Abstract |
As the number of processors per chip increases, so does the need for efficient and high-speed communication support. This is necessary so that applications can exploit the numerous cores available in today chip multiprocessors. Although explicit communication mechanisms such as RDMA can be used, implicit migration of data among the cores significantly simplifies the programming effort in large scale systems, by providing a simple and intuitive programming model. This approach, however, introduces a problem known as cache coherence, where multiple copies of the data need to be kept
consistent. An orthogonal solution is to use directory based coherence protocols, which offer increased scalability by reducing the volume of messages exchanged as opposed to broadcast protocols.In this thesis a directory based cache coherence protocol is implemented in a four-core FPGA based prototype that was developed at the CARV (Computer Architecture and VLSI Systems) laboratory of FORTH (Foundation of Research and Technology).

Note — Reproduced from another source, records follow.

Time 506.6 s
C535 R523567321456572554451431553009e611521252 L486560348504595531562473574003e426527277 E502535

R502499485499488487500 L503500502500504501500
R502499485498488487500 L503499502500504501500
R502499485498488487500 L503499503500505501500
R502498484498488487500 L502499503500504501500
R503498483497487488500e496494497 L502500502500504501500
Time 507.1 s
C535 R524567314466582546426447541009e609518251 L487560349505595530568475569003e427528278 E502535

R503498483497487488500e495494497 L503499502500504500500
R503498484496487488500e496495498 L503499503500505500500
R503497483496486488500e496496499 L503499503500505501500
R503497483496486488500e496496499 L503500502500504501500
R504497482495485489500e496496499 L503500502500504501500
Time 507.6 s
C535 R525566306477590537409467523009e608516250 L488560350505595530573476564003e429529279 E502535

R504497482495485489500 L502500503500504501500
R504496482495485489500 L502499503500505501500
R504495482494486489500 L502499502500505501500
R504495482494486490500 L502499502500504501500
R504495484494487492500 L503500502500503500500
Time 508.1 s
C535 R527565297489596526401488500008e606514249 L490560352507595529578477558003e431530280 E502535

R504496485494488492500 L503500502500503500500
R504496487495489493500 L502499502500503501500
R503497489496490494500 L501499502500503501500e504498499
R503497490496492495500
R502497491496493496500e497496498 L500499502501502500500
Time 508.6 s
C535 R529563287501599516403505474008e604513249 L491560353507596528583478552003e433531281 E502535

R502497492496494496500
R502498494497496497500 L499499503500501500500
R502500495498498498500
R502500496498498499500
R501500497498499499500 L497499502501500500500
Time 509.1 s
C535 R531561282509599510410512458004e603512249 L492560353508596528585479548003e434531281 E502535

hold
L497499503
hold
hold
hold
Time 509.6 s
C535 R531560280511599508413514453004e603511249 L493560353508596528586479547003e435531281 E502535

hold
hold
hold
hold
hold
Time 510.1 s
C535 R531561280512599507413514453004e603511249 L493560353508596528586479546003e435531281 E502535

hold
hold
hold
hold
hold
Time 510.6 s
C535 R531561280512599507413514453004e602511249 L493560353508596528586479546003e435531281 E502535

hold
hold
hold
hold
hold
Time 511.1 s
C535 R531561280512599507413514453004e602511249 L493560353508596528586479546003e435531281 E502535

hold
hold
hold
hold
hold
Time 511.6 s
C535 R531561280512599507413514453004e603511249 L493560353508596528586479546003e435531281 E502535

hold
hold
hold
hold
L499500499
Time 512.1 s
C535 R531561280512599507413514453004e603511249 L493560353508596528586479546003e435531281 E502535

The protocol that was implemented can support up to 16 processors and it is integrated with the existing system which also provide RDMA and special hardware support for synchronization and explicit management of cache memories. Finally, our main finding is that the area overhead of the coherent system as opposed to a non-coherent is only 4% in terms of logic. We evaluate our protocol using custom software micro-benchmarks emulating common operations found in parallel applications such as locks and barriers. Also a matrix multiplication algorithm and a producer-consumer benchmark was developed for evaluating the protocol. Our results show that our design scales for the matrix multiplication algorithm, achieving a speedup that ranges between 3.74 to 1.96.